Chapter 25 - 1

0 0 0
                                    

Masih dalam ruangan yang sama. Tabib Istana yang baru menyelesaikan ramuannya, meletakkan sebuah kotak di atas meja. Kemudian mengambil botol ramuan lain di rak dan tampak terkejut saat melihat isinya.

Setelah menyadari kekeliruannya, dia mengambil kotak di atas meja dan menyembunyikan kotak itu di laci yang tersihir. Belum sempat dia mengambil ramuan baru di rak, salah satu bawahannya memberi tahu kedatangan Menteri Perang. Sehingga dia pergi begitu saja.

Arifin berjalan mendekati rak yang menyimpan ramuan, hendak memastikan praduganya. Namun suara Menteri Perang mengagetkan dia.

"Apa yang bawahan bodoh ini kerjakan? Kenapa lama sekali?"

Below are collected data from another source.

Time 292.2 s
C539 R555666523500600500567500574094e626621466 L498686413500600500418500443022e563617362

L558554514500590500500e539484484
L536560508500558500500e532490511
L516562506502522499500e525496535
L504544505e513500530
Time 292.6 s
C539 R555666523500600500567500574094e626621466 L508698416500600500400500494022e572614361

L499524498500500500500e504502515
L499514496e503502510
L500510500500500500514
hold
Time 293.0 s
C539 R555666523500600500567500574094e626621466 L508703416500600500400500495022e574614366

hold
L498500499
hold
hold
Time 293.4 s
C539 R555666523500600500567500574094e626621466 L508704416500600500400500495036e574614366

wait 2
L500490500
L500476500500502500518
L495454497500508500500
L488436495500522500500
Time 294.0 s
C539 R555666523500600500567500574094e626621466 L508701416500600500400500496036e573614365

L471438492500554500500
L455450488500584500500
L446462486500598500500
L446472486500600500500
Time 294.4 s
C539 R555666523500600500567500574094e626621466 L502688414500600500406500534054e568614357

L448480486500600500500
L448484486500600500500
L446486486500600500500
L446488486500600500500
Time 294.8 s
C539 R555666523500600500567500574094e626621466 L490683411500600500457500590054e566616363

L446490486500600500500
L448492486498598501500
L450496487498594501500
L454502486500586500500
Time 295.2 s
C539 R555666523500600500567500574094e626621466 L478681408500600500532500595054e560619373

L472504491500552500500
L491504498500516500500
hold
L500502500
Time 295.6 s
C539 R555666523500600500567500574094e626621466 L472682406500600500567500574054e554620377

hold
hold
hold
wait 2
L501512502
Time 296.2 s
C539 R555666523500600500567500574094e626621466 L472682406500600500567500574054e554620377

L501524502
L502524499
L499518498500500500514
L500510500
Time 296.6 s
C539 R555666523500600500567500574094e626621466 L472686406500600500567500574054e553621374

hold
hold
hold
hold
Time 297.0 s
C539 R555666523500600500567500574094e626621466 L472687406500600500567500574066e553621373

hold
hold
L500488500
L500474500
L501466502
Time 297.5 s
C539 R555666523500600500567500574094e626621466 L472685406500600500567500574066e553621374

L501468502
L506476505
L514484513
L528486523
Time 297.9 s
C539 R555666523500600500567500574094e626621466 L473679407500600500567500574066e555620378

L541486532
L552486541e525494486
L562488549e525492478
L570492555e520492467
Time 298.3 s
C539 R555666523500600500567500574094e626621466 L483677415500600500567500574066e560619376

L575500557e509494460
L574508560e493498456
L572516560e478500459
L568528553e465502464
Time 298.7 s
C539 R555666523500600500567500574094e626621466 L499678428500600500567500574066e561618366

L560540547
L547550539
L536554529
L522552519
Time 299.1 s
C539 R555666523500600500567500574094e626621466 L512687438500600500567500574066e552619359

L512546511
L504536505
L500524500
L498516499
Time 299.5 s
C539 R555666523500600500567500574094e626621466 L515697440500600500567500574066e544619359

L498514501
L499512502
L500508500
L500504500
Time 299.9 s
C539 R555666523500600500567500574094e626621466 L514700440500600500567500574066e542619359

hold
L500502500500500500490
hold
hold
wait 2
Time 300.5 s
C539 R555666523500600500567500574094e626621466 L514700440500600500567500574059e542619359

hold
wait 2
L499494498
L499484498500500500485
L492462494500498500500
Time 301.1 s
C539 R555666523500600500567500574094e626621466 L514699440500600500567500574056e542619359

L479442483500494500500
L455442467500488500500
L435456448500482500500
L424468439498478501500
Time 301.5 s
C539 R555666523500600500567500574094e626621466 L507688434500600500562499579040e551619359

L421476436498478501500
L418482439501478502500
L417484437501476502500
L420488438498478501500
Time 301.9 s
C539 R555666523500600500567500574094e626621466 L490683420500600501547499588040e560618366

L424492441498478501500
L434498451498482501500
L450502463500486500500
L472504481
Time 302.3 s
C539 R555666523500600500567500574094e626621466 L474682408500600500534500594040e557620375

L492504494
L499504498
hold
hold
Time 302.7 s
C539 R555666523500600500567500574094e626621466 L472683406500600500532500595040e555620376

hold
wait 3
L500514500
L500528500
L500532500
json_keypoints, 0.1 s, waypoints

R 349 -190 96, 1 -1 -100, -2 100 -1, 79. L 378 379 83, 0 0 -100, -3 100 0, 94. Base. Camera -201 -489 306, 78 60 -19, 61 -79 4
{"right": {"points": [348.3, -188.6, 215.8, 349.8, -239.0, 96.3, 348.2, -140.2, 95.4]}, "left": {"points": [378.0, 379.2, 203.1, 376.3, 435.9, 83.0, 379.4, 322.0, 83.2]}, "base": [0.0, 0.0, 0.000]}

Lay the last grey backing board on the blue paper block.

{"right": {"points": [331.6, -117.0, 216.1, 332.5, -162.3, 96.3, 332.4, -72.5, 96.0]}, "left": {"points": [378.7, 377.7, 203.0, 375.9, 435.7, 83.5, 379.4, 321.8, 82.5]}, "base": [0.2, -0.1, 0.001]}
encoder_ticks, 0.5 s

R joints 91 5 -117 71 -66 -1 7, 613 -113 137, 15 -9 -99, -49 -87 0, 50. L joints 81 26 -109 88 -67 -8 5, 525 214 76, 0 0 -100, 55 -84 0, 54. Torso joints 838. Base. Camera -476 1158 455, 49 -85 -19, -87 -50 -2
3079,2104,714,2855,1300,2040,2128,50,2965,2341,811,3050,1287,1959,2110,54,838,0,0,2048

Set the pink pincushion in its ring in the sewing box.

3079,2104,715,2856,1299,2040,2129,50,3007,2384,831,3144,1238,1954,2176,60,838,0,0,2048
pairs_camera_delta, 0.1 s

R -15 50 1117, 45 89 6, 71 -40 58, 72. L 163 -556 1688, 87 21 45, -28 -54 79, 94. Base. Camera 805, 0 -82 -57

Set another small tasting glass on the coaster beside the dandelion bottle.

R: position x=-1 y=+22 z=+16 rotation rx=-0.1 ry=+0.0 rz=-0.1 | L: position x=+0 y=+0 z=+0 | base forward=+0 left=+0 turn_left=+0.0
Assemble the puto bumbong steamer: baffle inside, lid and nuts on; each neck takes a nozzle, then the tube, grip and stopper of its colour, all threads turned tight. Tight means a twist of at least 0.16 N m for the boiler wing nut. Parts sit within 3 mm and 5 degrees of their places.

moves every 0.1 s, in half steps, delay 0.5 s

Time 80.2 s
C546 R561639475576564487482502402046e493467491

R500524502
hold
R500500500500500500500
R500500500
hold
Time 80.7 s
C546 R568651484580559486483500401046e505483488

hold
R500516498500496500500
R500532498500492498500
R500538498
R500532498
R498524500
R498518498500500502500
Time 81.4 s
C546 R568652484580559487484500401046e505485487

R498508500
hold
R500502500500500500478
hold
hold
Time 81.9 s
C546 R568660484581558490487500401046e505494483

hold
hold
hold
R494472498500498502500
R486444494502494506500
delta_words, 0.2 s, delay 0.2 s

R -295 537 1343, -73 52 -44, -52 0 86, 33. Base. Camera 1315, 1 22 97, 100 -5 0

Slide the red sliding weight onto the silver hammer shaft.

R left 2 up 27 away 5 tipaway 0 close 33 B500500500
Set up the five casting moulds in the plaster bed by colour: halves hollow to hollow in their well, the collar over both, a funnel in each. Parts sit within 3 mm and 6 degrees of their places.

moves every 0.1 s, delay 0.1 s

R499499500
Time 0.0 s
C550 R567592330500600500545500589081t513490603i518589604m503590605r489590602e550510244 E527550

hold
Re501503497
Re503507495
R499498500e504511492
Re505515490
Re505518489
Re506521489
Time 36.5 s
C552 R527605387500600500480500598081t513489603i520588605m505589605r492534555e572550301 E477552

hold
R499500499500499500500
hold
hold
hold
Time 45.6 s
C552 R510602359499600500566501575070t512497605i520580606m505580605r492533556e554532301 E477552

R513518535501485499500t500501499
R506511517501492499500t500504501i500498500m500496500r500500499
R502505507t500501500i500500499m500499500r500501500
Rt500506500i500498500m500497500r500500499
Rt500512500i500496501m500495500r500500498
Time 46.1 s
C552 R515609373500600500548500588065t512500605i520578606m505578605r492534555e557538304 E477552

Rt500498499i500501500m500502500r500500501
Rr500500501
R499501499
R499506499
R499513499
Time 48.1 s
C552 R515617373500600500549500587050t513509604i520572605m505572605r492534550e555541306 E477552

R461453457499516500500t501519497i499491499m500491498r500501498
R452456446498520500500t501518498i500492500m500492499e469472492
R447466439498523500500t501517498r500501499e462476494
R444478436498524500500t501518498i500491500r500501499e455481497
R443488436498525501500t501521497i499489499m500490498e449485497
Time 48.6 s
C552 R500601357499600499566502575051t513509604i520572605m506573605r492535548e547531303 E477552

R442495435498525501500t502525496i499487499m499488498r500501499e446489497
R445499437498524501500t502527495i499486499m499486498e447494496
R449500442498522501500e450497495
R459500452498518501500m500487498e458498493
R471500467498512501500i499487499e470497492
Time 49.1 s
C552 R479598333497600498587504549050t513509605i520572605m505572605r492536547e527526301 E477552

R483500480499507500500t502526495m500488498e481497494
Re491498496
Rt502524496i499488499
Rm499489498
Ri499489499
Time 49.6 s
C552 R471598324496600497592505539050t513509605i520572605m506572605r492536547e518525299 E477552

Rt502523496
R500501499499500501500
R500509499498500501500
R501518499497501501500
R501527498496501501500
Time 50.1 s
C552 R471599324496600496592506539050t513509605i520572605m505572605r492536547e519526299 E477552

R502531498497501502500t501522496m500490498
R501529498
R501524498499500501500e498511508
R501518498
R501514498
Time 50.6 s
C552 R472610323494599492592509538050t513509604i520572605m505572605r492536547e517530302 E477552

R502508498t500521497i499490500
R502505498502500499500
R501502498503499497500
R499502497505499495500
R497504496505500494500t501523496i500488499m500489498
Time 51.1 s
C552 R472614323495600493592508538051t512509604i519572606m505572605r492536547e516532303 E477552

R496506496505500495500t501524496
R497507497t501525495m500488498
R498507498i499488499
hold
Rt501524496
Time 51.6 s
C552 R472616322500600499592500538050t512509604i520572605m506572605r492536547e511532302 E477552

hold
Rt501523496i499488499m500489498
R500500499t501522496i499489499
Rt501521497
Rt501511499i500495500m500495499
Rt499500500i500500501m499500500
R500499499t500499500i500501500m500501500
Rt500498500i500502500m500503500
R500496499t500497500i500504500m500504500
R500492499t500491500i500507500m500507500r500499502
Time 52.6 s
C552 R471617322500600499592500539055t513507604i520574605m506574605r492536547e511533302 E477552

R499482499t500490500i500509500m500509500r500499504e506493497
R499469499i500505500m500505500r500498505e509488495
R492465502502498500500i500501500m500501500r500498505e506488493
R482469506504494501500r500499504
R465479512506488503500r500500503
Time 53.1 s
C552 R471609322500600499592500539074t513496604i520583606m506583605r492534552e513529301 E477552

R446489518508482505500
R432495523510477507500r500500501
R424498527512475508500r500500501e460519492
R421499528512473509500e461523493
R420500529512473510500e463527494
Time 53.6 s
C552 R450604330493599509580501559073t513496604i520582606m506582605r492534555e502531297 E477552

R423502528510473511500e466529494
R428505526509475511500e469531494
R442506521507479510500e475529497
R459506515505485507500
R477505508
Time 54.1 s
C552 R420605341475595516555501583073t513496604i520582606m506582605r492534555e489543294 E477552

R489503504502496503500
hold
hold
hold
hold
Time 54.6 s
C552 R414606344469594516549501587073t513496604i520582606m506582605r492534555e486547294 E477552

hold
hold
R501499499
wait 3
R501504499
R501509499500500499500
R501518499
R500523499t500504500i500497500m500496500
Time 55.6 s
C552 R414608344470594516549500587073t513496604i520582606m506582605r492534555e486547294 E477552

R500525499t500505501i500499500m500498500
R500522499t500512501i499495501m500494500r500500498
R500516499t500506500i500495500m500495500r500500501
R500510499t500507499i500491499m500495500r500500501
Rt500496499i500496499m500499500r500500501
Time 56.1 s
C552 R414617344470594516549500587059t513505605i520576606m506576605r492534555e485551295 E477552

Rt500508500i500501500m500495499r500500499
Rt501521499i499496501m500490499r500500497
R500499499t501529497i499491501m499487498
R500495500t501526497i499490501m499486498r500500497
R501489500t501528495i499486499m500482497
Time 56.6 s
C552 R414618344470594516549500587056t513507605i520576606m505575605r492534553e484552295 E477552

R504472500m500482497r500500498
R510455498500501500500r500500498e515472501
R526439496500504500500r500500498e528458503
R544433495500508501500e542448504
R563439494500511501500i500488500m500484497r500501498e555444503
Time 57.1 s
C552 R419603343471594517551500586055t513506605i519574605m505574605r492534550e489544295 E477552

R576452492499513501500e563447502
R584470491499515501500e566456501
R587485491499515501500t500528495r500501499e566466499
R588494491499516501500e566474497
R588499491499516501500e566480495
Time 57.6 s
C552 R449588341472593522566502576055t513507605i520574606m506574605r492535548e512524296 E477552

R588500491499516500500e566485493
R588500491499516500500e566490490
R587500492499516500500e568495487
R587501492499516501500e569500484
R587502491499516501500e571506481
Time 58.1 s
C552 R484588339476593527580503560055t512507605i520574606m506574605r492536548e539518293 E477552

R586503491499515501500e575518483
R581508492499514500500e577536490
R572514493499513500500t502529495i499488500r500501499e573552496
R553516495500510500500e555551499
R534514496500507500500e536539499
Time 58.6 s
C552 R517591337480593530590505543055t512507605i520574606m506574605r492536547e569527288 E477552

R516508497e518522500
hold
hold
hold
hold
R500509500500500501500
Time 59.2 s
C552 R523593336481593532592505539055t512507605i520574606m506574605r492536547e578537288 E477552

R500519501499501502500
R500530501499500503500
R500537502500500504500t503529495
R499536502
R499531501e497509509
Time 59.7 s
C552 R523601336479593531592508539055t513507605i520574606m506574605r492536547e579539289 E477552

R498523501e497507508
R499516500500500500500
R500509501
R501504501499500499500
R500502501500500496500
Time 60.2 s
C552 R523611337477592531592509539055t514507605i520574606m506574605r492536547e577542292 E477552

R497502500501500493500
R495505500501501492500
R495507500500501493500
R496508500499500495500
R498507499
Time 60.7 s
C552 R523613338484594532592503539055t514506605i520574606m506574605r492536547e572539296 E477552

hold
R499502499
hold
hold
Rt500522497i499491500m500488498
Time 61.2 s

Dari belakang Menteri Perang, Tabib Istana melangkah keluar dan berdiri di samping Arifin yang masih bingung. Pandangan masa lalu dan masa kininya bertumpu jadi satu. Perlahan-lahan, sosok Menteri Perang tampak di matanya.

Dengan terburu-buru, dia segera berlutut. Hampir mengungkapkan apa yang baru saja dia lihat. Tetapi teringat akan perintah tuannya.

Apa pun yang terjadi, dia tidak boleh bertindak di luar perintah.

"Maaf. Saya tidak dapat menemukannya," ucap Arifin berbohong. Dia harus mendapatkan kepercayaan Tabib Istana meskipun harus menanggung kesalahannya.

"Apa! Tidak berguna!" maki Menteri Perang, hampir melayangkan senjatanya ke kepala tabib muda yang menunduk dalam.

Arifin bergeming, mulai khawatir jika Tabib Istana tidak membela dan membiarkannya habis di tangan Menteri Perang.

Salasika memang berniat menghabisi tabib muda itu saat ini juga. Tetapi tanda tugasnya bersinar, memberi tahu bahwa Raja tengah memanggil dia.

Dengan kecewa dan emosi, dia mengabaikan keteledoran tabib itu dan berbalik memarahi Tabib Istana.

"Siapkan ramuan itu dan segera antarkan ke tempatku. Jangan sampai bawahan bodoh ini muncul lagi di hadapanku!" ancam Menteri Perang, mengisyaratkan keinginannya agar Tabib Istana mengeluarkan Arifin secepat mungkin.

Tentunya hal itu masih lebih baik daripada kehilangan kepala. Walau kenyataan tidak seperti dugaannya.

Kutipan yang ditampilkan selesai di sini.